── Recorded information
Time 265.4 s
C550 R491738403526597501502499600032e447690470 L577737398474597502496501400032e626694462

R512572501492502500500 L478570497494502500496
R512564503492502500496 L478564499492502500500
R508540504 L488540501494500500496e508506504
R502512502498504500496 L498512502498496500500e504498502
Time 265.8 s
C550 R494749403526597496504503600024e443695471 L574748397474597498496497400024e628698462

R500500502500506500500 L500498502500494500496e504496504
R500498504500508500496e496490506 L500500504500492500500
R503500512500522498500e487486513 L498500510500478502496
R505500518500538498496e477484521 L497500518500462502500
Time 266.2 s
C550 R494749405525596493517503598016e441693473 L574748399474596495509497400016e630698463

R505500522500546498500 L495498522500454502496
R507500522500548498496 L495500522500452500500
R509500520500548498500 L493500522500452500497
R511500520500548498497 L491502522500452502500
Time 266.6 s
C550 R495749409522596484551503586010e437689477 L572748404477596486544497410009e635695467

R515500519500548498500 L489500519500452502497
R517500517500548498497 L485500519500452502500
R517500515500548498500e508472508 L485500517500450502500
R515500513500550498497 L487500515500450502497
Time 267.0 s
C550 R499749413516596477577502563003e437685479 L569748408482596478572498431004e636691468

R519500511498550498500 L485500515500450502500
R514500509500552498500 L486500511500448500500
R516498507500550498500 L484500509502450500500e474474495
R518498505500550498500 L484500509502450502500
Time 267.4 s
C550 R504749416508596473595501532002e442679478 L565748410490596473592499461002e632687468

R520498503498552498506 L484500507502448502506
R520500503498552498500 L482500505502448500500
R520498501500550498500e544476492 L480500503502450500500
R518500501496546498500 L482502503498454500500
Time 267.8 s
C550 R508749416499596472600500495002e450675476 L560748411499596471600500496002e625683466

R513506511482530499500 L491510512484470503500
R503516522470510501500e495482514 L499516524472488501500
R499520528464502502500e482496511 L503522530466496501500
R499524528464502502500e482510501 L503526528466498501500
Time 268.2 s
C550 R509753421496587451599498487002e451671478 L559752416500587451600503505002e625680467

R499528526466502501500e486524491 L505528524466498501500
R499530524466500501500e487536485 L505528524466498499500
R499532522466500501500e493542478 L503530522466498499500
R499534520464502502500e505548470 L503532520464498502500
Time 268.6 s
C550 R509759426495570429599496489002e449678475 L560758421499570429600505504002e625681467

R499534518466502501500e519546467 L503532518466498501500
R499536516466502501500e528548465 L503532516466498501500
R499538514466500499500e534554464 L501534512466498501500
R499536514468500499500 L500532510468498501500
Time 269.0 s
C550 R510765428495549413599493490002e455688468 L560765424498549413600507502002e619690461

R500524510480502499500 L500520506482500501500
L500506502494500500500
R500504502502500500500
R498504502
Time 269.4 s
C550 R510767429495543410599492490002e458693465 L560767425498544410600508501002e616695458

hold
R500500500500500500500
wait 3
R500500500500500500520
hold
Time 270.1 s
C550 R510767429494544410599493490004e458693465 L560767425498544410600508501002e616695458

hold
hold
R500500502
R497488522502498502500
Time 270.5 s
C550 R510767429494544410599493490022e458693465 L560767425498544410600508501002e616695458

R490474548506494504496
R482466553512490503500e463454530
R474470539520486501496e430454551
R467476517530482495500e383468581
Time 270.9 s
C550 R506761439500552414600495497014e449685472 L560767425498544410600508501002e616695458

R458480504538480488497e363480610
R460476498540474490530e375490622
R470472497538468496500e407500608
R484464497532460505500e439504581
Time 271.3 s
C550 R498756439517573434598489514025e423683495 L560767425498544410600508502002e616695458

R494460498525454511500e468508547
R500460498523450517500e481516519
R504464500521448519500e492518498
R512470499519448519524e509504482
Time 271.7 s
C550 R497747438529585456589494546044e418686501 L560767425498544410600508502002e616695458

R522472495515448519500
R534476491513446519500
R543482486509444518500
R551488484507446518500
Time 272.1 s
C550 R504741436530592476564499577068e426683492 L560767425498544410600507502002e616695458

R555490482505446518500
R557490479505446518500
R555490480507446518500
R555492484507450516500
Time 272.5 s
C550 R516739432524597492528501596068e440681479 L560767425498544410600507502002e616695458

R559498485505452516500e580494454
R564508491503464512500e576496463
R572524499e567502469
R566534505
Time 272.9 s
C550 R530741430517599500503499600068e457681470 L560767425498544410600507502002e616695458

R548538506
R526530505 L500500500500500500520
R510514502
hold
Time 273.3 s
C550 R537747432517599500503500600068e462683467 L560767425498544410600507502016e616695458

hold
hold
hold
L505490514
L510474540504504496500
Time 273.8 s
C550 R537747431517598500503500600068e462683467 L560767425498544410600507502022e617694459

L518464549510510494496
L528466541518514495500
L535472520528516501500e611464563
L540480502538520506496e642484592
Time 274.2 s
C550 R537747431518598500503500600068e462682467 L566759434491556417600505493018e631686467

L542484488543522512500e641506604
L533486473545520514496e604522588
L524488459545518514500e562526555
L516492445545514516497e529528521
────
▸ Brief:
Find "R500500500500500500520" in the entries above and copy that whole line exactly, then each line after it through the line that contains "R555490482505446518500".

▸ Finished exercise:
R500500500500500500520
hold
Time 270.1 s
C550 R510767429494544410599493490004e458693465 L560767425498544410600508501002e616695458

hold
hold
R500500502
R497488522502498502500
Time 270.5 s
C550 R510767429494544410599493490022e458693465 L560767425498544410600508501002e616695458

R490474548506494504496
R482466553512490503500e463454530
R474470539520486501496e430454551
R467476517530482495500e383468581
Time 270.9 s
C550 R506761439500552414600495497014e449685472 L560767425498544410600508501002e616695458

R458480504538480488497e363480610
R460476498540474490530e375490622
R470472497538468496500e407500608
R484464497532460505500e439504581
Time 271.3 s
C550 R498756439517573434598489514025e423683495 L560767425498544410600508502002e616695458

R494460498525454511500e468508547
R500460498523450517500e481516519
R504464500521448519500e492518498
R512470499519448519524e509504482
Time 271.7 s
C550 R497747438529585456589494546044e418686501 L560767425498544410600508502002e616695458

R522472495515448519500
R534476491513446519500
R543482486509444518500
R551488484507446518500
Time 272.1 s
C550 R504741436530592476564499577068e426683492 L560767425498544410600507502002e616695458

R555490482505446518500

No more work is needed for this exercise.